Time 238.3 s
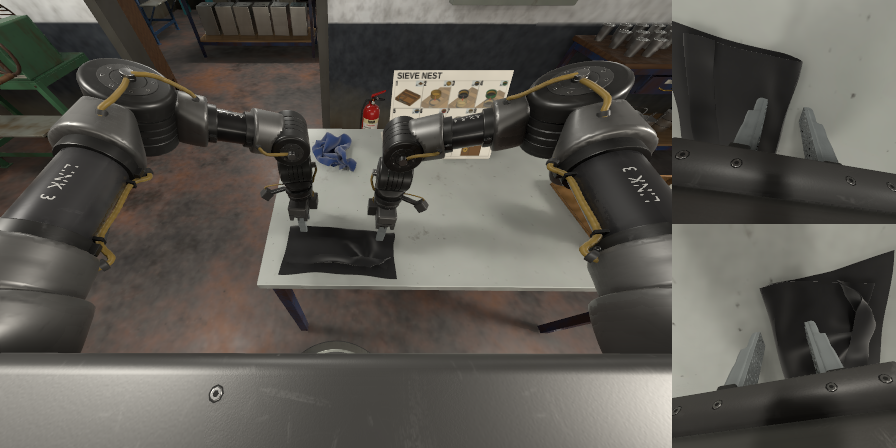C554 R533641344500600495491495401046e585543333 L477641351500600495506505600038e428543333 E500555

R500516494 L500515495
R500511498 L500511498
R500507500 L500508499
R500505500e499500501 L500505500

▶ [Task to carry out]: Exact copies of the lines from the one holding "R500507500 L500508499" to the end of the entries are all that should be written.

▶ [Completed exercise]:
R500507500 L500508499
R500505500e499500501 L500505500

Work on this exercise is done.